I installed Artrage on it, which I’ve the paid/full version of as it’s cheap and a beautiful little program that keeps loved ones entertained and out of your hair for entire evenings at a time.

I’ve put a trial of Autodesks Sketchbook Pro on from Autodesks website in order to try out, but it’s about £90 and I’m not a great artist so I suspect I wont purchase the full version at the end of the trial.

I guess I’ll have to put Onenote on as Agilix seem to have abandoned gobinder (and the Franklin Covey packaged version of the same program). In fact they abandoned it some time ago, just after I paid for the full product (ho hum). The old Gobinder binary struggles on vista with various bugs, and under Windows 7 in caries a known issues warning if you attempt to install it.

I had a play with the built in speech recognition but I’m undecided on it. It was fine in a quiet office environment but not when demonstrating to others.

The handwriting recognition seems better, I’ll try and use it in anger over the next week.

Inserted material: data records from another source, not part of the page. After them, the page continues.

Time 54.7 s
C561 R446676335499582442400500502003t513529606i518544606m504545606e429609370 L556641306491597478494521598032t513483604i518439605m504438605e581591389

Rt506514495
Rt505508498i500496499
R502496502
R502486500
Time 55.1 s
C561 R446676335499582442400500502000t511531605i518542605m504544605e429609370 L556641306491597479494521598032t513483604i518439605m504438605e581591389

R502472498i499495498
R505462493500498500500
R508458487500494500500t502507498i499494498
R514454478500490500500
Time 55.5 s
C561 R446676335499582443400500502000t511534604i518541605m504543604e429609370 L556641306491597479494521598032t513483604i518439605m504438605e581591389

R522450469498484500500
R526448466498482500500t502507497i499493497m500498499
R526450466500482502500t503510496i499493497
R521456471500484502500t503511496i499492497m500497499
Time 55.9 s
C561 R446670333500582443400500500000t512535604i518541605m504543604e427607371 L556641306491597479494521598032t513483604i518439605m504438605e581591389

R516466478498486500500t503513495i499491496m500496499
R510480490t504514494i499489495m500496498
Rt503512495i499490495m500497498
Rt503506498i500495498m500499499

I wont bore you with the more minor details, but essentially the release candidate works, and does so to a better standard than their current full products.

April allotment

April 25th, 2009

This month the entire family sent me their seeds, and all the seeds seem to need planting in April. This was a bit awkward as April was really busy in terms of visiting people or needing to do other tasks away from the allotment, yet I really needed to recover more of the plot to make beds and to regularly water the new plants.

Towards the end of the month I realised my seedbed had some quite reasonable looking radishes in it, but they needed seperating out, so about 30 were moved to locations around the plot. At this point there were then 3 days of sun and mose of the plants I moved look pretty dead. I’ve been watering them a lot this past few days so I’m hoping they’ll recover.

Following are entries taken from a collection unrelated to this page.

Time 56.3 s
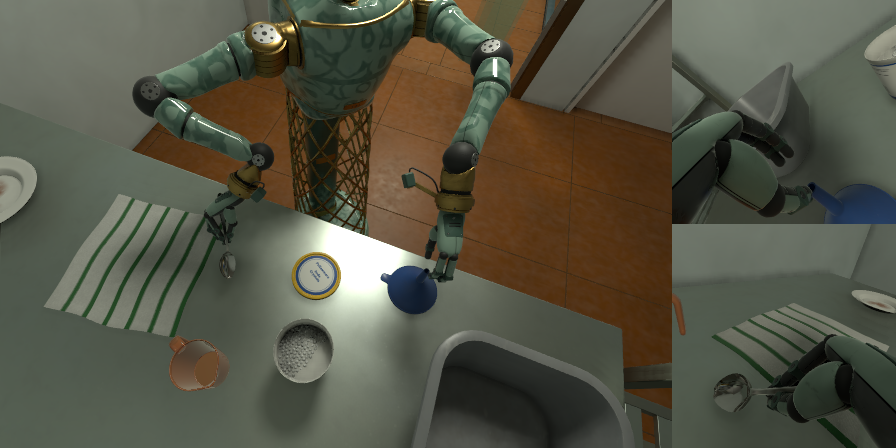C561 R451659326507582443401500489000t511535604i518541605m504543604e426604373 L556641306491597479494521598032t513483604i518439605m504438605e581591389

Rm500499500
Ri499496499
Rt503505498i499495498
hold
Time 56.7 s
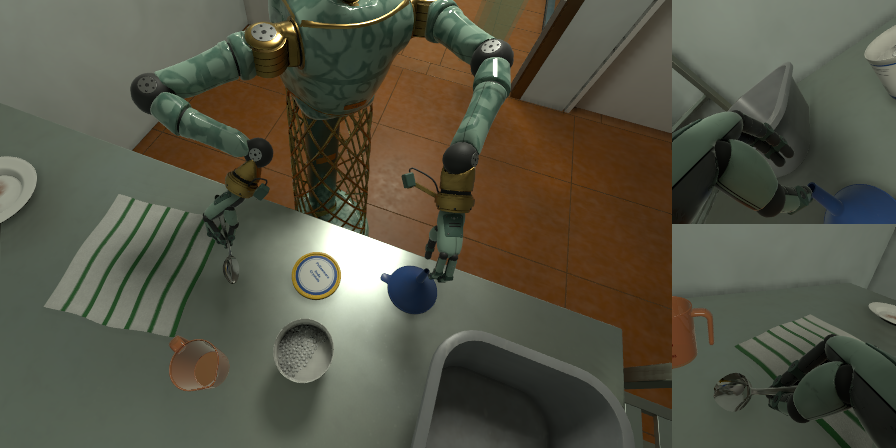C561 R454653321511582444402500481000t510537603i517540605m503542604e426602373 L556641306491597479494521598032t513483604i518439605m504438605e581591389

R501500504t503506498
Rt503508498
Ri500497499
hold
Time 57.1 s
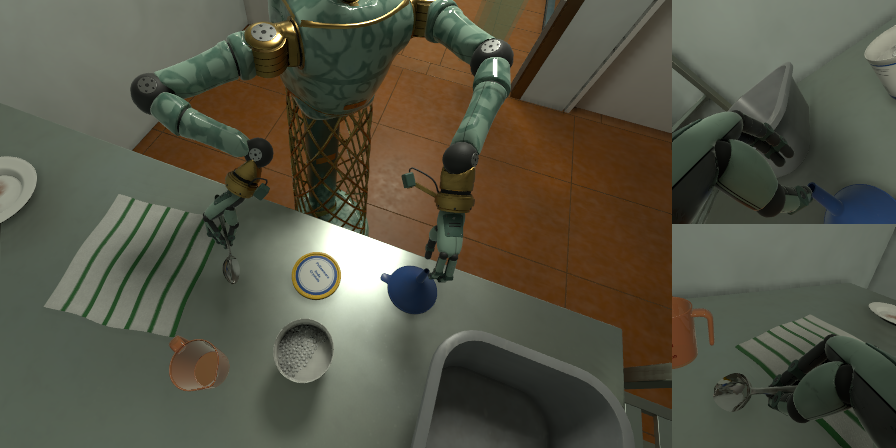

The potatos are coming out of the ground and starting to look bigger than the weeds. The garlic and runner baens are about 2-3 inches high and the chives are having a great time. The grass I’ve sown on some of the pathways is looking great.

I’ve planed more lettuce, onions, carrots, peans and beans.

I’ve got between 1/4 and 1/5 of the allotment left to reclaim from the wilderness. I’m hoping in May that the plants will become big enough that a lot of the weeding isn’t needed.

Steve and Allie get married

March 30th, 2009

Only just got back today but the photos are all up at:

http://donder.co.uk/gallery/main.php?g2_itemId=2863

Will write more later, but figured people would be more interested in the photos.

March allotment

March 23rd, 2009

Right well, march seems to have flown by, I didn’t think the digging would end but it all seems to come together laster Saturday.

Photos are up at: http://donder.co.uk/gallery/main.php?g2_itemId=2828

So I’ve planted
* Radishes and plain leafed parsley in one raised bed
* Lots of blight-resistant potatoes of 3 different species.
* Garlic cloves from my sister
* Chives which grew all by themselves and that I transplanted
* Broad beans

And as seeds I’ve started growing:
* spinach – Giant Viroflay
* courgettes – Zucchini

I’ve finished moving all the earth for all but one raised bed. I’ve dug down the level of the ground in the path areas by about a foot to get enough earth. I’ve used lots of log offcuts to make the borders around the raised beds where I’d run out of wood. I’ve put down some wildflower meadow mix grass seeds on the path areas although I don’t think it’ll grow – it’s just to hard and compact – I should find a way to get some turf. The raised beds are all now at the height that they’d be above the flood the allotment experienced in February if it were to occur again to the same level.

I’ve been doing a little research on forest gardens, I’d quite like to plant some dwarf trees but I know the allotment managers are a bit twitchy about the growing number of trees on the plots. I’ll send an email tonight to test the water, but I’ll only be allowed dwarf trees rather than the monster apple trees I remember from Gloucester.

In all it’s gone quite well, I’m probably ready to attack the second half of the allotment in April but I’ll need to find wood for raised beds, which I’m hoping to do without spending money.